Am 16.11.2017 wurde die Mutterer Brücke multireligiös eingeweiht, ein Novum unter der ländlichen Bevölkerung. Im Dezember fand zudem eine hochkarätige Tagung der Universität Innsbruck, Katholisch-Theologische Fakultät, zu Religionsunterricht an Schulen statt, an der mehrere Mitglieder der MRPI mitwirkten. Diese und andere interreligiöse Veranstaltungen legen Zeugnis von dem sehr guten Verhältnis zwischen den einzelnen Religionsgemeinschaften und den Verantwortlichen von Land Tirol und Stadt Innsbruck ab.

Während des Gespräches erging eine besondere Bitte an den Landeshauptmann. Er solle sich dafür stark machen, dass neben den bereits vorhandenen noch mehr inner- und außerschulische Räume und Anlässe für interreligiöse Begegnungen geschaffen werden. Besonders für die junge Generation sollte das Thema Religion kein Tabuthema sein. Ein offener Dialog darüber fördert nicht nur die interreligiöse Bildung, sondern auch das gute Miteinander in einer multireligiösen Gesellschaft.

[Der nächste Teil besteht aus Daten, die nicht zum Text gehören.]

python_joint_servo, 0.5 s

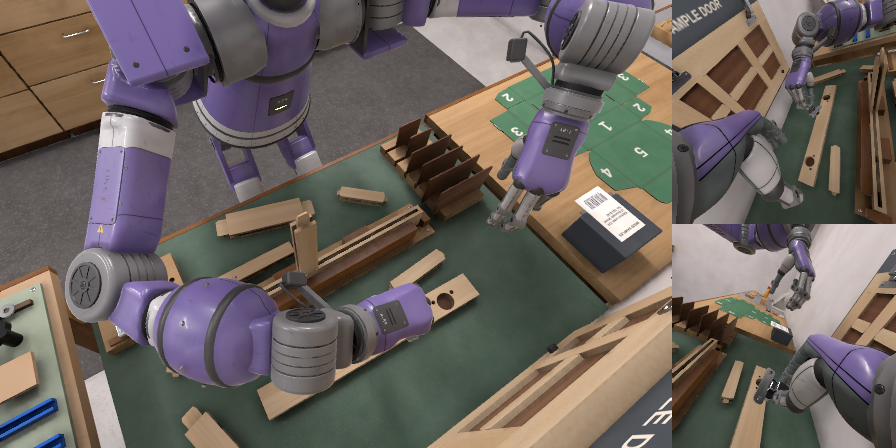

Mitwirkende des vorweihnachtlichen Dialogs waren (im Bild v. l.): Max Valtingoier (Neuapostolische Kirche), Özgür Erdogan (Alevitische Glaubensgemeinschaft), Wilhelm Schwabl (Bahai Gemeinde Tirol), Mag. Liebschütz (Israelitische Kultusgemeinde für Tirol und Vorarlberg), Burhan Türkmen (Vorsitzender Islamische Religionsgemeinschaft), Pfarrerin Assunta Kautzky (Evangelische Kirche A.B. und H.B.), Erzpriester Pater Emanuel Dirlas (Griechisch-Orthodoxe Gemeinden Tirol Metropolis von Austria, Ökumenisches Patriarchat), Samir Redzepovic (Generalsekretär Islamische Religionsgemeinschaft), LH Günther Platter, Erzpriester Aleksander Stolic (Serbisch-Orthodoxe Gemeinde), LRin Christine Baur, Präsident Günter Lieder (Israelitische Kultusgemeinde für Tirol und Vorarlberg), Bischof Hermann Glettler (Diözese Innsbruck), Pastor Thomas Rolfsmeier (Kirche der Siebenten-Tags-Adventisten in Österreich), Gabriele Doppler (Buddhistische Religionsgemeinschaft Österreich), Heiko Barthelmeß (Freikirchen in Österreich), Bischof Gerhard Egger (Kirche Jesu Christi der Heiligen der Letzten Tage), Pastor Markus Marosch (Freikirchen in Österreich), Pfarrer Meinrad Schumacher (Altkatholische Kirche).